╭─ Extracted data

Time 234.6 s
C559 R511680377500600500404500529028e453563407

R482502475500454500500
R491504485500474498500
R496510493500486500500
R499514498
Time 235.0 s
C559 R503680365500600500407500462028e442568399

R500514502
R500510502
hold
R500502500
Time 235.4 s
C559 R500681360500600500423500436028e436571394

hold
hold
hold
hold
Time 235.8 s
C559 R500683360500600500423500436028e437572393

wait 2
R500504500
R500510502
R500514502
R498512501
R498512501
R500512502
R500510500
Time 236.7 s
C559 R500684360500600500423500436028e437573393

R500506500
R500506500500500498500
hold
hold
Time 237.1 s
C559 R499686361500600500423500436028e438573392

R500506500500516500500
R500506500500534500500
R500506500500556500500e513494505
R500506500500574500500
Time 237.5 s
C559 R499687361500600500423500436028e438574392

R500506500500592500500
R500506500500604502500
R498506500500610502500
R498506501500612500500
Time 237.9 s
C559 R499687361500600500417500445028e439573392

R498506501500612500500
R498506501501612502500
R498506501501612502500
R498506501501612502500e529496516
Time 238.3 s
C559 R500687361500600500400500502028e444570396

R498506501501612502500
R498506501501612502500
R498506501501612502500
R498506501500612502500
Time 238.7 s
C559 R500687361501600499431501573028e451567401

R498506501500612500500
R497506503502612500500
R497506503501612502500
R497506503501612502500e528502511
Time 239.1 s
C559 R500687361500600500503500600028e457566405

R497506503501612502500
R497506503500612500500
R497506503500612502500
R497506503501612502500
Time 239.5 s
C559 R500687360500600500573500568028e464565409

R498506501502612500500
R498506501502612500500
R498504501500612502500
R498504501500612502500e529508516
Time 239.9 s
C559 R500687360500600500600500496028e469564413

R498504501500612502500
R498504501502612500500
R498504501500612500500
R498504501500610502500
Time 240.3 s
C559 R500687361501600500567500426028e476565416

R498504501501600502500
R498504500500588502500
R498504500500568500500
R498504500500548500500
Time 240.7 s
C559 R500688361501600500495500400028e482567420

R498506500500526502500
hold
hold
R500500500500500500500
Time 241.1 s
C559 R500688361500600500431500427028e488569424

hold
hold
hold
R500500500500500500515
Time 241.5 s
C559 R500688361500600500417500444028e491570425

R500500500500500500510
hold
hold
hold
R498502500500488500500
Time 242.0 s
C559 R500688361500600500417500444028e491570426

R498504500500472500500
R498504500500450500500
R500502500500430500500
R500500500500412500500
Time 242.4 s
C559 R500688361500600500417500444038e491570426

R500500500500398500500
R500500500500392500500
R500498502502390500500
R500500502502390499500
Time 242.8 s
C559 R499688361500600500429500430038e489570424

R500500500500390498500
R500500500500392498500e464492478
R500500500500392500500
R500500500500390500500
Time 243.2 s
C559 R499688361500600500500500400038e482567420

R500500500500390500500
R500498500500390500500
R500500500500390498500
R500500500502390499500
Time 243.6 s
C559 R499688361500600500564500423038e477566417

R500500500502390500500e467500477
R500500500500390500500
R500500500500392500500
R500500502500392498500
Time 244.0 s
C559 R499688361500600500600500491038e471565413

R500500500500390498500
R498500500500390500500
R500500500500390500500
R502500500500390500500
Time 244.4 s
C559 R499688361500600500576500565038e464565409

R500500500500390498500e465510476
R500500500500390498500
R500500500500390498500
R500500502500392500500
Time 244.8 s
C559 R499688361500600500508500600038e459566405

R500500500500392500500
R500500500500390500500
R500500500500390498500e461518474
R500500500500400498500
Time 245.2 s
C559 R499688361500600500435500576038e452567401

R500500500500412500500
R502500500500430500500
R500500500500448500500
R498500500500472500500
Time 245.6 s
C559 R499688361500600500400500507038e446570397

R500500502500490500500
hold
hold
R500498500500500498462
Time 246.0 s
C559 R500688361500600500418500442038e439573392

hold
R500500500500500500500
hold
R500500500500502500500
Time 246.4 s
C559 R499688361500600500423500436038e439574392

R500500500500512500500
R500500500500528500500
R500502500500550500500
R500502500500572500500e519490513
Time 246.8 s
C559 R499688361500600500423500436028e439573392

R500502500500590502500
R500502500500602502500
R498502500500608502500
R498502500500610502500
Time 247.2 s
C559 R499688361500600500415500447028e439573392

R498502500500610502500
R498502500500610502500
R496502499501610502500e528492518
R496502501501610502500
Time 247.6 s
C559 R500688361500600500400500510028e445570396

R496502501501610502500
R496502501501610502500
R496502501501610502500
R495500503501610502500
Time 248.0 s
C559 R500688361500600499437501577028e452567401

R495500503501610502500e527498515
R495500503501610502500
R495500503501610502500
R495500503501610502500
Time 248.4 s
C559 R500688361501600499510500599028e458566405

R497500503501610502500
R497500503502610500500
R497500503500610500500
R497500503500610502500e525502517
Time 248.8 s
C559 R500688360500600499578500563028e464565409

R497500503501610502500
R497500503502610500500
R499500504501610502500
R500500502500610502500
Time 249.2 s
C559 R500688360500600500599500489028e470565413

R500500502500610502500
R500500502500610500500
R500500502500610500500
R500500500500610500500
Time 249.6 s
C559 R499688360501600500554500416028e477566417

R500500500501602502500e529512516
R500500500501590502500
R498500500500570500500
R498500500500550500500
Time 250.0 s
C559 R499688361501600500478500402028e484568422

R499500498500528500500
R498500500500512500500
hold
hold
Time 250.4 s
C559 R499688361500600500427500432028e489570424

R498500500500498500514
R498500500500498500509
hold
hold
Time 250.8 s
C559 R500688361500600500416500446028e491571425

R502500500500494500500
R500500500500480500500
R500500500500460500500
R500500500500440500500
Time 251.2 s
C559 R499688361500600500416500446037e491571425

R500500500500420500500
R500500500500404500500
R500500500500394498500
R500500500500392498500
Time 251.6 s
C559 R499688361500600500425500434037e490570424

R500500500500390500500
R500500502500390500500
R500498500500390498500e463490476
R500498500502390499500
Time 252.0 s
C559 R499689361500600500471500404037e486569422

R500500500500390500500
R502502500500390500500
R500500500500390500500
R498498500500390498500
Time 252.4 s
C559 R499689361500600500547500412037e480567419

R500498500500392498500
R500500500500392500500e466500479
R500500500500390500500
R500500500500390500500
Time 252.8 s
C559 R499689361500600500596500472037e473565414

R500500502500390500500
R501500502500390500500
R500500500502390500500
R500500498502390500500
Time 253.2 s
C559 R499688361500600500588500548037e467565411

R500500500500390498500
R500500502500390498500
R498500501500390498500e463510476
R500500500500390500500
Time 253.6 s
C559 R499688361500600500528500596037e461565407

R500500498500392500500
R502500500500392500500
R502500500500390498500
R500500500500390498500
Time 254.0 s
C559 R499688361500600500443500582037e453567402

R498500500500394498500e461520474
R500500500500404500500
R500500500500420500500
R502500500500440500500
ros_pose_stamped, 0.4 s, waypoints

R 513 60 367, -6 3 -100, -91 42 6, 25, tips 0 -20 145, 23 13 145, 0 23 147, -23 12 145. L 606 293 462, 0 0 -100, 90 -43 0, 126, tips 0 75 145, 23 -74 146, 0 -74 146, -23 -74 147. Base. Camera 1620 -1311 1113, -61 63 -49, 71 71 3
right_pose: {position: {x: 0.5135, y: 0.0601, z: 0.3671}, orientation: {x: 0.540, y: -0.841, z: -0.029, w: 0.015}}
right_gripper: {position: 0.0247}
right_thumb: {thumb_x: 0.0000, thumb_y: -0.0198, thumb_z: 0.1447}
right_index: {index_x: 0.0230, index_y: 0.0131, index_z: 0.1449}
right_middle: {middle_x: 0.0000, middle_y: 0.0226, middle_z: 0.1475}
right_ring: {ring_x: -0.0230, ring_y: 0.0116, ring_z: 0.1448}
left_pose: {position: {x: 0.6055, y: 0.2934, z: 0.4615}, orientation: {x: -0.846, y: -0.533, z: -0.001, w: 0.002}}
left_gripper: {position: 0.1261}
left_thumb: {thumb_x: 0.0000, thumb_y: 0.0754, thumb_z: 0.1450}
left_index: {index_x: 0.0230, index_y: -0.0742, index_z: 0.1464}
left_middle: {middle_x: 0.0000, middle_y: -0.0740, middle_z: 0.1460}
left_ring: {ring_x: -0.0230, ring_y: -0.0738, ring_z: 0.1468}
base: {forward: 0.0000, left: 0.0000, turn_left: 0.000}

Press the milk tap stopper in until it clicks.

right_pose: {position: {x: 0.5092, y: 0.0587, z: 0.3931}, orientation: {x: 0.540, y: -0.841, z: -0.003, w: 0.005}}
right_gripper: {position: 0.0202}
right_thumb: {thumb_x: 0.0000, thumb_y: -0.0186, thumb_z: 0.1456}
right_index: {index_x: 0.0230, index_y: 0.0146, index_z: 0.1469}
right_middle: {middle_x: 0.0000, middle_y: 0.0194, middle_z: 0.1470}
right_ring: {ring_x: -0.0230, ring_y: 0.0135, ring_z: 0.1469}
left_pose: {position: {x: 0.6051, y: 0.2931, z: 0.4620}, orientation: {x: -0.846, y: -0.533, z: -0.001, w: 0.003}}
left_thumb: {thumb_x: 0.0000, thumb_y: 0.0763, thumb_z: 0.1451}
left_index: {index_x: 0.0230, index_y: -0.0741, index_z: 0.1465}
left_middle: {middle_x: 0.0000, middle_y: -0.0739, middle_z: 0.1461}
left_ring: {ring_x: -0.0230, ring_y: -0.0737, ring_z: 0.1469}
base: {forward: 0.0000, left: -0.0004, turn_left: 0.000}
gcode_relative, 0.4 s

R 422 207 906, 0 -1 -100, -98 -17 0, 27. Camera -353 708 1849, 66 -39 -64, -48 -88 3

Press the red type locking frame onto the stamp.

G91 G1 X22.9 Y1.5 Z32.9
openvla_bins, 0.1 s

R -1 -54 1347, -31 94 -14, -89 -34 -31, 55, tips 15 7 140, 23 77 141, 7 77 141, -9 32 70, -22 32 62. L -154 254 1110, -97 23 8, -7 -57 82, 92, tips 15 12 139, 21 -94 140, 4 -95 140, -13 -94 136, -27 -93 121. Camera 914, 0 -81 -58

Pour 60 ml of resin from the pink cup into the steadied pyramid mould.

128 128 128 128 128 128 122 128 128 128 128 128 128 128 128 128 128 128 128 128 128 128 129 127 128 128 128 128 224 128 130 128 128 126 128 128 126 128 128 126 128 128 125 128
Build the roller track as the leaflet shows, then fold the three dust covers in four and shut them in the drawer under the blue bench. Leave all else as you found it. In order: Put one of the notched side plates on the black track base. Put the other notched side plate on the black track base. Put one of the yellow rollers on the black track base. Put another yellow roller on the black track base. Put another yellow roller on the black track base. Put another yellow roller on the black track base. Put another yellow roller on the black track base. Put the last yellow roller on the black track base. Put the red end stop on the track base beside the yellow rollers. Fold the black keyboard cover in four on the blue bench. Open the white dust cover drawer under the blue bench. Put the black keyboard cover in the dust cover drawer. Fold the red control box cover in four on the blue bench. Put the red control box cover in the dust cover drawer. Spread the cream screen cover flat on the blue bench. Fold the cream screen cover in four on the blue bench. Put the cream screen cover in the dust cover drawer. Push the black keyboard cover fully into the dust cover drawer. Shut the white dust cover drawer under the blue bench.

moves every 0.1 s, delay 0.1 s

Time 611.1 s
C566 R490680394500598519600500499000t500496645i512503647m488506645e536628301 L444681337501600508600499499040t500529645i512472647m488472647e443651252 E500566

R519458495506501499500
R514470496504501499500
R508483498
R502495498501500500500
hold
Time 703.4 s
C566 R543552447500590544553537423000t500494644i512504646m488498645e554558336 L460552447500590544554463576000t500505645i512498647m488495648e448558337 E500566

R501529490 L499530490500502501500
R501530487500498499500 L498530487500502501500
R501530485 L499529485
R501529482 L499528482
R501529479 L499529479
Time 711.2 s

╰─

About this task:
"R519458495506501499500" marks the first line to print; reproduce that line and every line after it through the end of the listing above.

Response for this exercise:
R519458495506501499500
R514470496504501499500
R508483498
R502495498501500500500
hold
Time 703.4 s
C566 R543552447500590544553537423000t500494644i512504646m488498645e554558336 L460552447500590544554463576000t500505645i512498647m488495648e448558337 E500566

R501529490 L499530490500502501500
R501530487500498499500 L498530487500502501500
R501530485 L499529485
R501529482 L499528482
R501529479 L499529479
Time 711.2 s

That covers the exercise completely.